Before training or before a race, having a meal can help maintain your energy and keep you from feeling hungry while you run. Timing matters. The closer you get to your start time, the lighter you want to eat to avoid digestive upset. Some examples include:
- 4+ hours before: 2 to 3 cups of pasta with meat sauce or with shrimp and veggies, tuna or turkey sandwich on whole wheat bread, or 3 ounces of grilled chicken with 6 ounces of rice, and a cup of fresh fruit
- 2-3 hours before: A cup of cereal with 1/2 cup milk, a whole grain bagel with 2 tablespoons peanut butter, or a 12-ounce fruit smoothie
- 1 hour before: 3 ounces of dried fruit like mango or cranberries, 7-ounce banana, serving of pretzels, or a granola bar
During your run, you’ll also need to fuel your body. Experts typically recommend getting anywhere from 30 to 60 grams of carbs per hour from gels, bananas, or sports drinks. This will help prevent glycogen depletion and keep you crushing your goals throughout the run.

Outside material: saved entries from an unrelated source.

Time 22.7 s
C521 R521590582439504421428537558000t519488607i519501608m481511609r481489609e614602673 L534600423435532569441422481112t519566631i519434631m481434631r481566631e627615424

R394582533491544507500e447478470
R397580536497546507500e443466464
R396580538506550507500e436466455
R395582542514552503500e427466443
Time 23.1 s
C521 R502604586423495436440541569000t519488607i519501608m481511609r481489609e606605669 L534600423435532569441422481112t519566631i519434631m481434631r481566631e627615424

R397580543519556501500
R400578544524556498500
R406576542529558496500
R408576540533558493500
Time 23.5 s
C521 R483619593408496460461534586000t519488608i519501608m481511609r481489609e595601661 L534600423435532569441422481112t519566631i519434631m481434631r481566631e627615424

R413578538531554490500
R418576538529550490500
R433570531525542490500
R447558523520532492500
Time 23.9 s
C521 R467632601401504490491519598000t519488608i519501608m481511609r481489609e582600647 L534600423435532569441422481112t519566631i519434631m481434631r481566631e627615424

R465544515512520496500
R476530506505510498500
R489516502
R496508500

After you've crossed the finish line, don't forget to refuel. Eating a meal or snack with simpler carbs within an hour after finishing helps rapidly replenish your muscles' glycogen stores. Examples include trail mix, a peanut butter and jelly sandwich, an energy bar, or pita and hummus.
There are several methods you can use when increasing your carb intake. Three popular carbohydrate-loading approaches include:
Long taper: You might think of this as a slow load approach. Stop hard training 3 weeks before your race and taper your training down by two weeks before. During those 2 weeks, keep eating 3 to 5 grams of carbs per pound of body weight and reduce the amount of fat you eat. This forces your muscles to build a store of glycogen since you're not using it for training.
6-day load: For this approach, you start 6 days before your race. You spend the first 3 days eating a diet of about 50 percent carbs while gradually decreasing the amount of training you do. On the second 3 days, you increase to a diet made of 70 percent carbs and minimal (0 to 20 minutes) of exercise daily.
Rapid load: This approach starts about 24 hours before your race. Perform an glycogen-depleting exercise such as intense sprints. Then immediately begin a high-carbohydrate diet made of 5 to 6 grams of carbs per pound of bodyweight.